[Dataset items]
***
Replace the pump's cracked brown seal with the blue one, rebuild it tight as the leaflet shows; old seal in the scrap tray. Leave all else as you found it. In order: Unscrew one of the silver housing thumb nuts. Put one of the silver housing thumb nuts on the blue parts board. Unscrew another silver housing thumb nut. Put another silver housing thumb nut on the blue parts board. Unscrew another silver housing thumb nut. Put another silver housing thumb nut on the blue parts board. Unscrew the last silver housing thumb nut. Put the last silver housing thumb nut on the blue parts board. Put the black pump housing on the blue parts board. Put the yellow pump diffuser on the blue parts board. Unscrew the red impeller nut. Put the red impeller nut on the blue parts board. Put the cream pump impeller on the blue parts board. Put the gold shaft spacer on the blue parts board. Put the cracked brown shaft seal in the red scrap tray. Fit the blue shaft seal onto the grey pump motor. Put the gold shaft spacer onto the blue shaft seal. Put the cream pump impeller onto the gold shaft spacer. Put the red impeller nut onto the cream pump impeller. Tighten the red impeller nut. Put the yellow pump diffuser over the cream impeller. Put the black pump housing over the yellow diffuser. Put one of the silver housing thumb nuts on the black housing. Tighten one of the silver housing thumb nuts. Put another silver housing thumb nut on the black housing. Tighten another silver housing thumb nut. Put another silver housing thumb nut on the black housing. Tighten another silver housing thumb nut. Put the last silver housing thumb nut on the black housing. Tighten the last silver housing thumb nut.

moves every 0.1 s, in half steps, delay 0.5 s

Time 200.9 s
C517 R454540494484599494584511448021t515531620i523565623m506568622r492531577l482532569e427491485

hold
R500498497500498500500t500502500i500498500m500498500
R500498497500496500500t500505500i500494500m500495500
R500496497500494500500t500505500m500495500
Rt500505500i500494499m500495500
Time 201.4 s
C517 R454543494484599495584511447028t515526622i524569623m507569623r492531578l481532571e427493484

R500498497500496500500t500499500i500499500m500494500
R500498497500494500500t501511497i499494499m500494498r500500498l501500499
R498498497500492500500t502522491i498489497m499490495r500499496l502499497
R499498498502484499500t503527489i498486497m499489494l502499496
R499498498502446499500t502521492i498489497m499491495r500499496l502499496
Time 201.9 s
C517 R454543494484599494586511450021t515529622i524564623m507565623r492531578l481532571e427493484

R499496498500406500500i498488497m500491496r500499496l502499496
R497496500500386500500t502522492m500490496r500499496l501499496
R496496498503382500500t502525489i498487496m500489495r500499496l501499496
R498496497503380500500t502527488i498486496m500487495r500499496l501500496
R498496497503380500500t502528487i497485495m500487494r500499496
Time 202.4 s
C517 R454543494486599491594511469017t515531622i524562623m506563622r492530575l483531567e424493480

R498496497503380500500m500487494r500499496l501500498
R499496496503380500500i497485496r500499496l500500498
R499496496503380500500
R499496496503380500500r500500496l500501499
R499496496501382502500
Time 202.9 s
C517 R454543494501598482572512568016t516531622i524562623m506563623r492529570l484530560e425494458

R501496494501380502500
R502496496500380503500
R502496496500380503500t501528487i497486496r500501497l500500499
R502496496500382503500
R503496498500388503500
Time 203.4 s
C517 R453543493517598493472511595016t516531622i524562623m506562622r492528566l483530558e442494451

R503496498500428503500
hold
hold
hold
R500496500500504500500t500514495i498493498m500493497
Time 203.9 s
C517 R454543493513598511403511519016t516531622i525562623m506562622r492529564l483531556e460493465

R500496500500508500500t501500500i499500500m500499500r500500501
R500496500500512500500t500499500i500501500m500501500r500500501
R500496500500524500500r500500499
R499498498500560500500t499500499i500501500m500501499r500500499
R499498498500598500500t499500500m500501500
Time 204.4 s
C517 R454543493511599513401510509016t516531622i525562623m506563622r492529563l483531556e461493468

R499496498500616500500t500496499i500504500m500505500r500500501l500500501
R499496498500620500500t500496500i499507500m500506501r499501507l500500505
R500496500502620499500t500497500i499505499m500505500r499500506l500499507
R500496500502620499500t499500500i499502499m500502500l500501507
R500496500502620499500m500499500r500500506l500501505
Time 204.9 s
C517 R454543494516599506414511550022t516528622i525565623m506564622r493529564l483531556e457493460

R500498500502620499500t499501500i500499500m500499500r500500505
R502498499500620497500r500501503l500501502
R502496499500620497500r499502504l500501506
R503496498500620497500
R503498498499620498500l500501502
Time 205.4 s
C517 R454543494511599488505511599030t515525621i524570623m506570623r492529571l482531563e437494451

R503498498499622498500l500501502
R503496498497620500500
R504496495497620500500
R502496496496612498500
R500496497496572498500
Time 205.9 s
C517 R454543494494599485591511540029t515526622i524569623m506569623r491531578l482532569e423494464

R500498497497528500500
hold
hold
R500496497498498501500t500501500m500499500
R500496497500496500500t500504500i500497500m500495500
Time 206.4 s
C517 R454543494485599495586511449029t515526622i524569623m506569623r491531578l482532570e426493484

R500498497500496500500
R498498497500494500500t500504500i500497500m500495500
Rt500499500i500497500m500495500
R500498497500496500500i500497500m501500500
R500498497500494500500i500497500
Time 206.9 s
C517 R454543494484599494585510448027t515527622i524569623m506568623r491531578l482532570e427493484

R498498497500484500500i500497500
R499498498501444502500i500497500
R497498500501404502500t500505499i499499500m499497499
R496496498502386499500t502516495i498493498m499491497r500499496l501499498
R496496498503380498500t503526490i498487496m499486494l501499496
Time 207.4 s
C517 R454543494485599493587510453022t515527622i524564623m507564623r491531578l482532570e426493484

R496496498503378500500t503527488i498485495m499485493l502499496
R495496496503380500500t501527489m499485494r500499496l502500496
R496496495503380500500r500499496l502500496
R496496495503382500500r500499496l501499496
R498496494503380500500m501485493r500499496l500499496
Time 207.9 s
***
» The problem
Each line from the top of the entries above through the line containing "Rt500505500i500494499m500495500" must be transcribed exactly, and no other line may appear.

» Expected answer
Replace the pump's cracked brown seal with the blue one, rebuild it tight as the leaflet shows; old seal in the scrap tray. Leave all else as you found it. In order: Unscrew one of the silver housing thumb nuts. Put one of the silver housing thumb nuts on the blue parts board. Unscrew another silver housing thumb nut. Put another silver housing thumb nut on the blue parts board. Unscrew another silver housing thumb nut. Put another silver housing thumb nut on the blue parts board. Unscrew the last silver housing thumb nut. Put the last silver housing thumb nut on the blue parts board. Put the black pump housing on the blue parts board. Put the yellow pump diffuser on the blue parts board. Unscrew the red impeller nut. Put the red impeller nut on the blue parts board. Put the cream pump impeller on the blue parts board. Put the gold shaft spacer on the blue parts board. Put the cracked brown shaft seal in the red scrap tray. Fit the blue shaft seal onto the grey pump motor. Put the gold shaft spacer onto the blue shaft seal. Put the cream pump impeller onto the gold shaft spacer. Put the red impeller nut onto the cream pump impeller. Tighten the red impeller nut. Put the yellow pump diffuser over the cream impeller. Put the black pump housing over the yellow diffuser. Put one of the silver housing thumb nuts on the black housing. Tighten one of the silver housing thumb nuts. Put another silver housing thumb nut on the black housing. Tighten another silver housing thumb nut. Put another silver housing thumb nut on the black housing. Tighten another silver housing thumb nut. Put the last silver housing thumb nut on the black housing. Tighten the last silver housing thumb nut.

moves every 0.1 s, in half steps, delay 0.5 s

Time 200.9 s
C517 R454540494484599494584511448021t515531620i523565623m506568622r492531577l482532569e427491485

hold
R500498497500498500500t500502500i500498500m500498500
R500498497500496500500t500505500i500494500m500495500
R500496497500494500500t500505500m500495500
Rt500505500i500494499m500495500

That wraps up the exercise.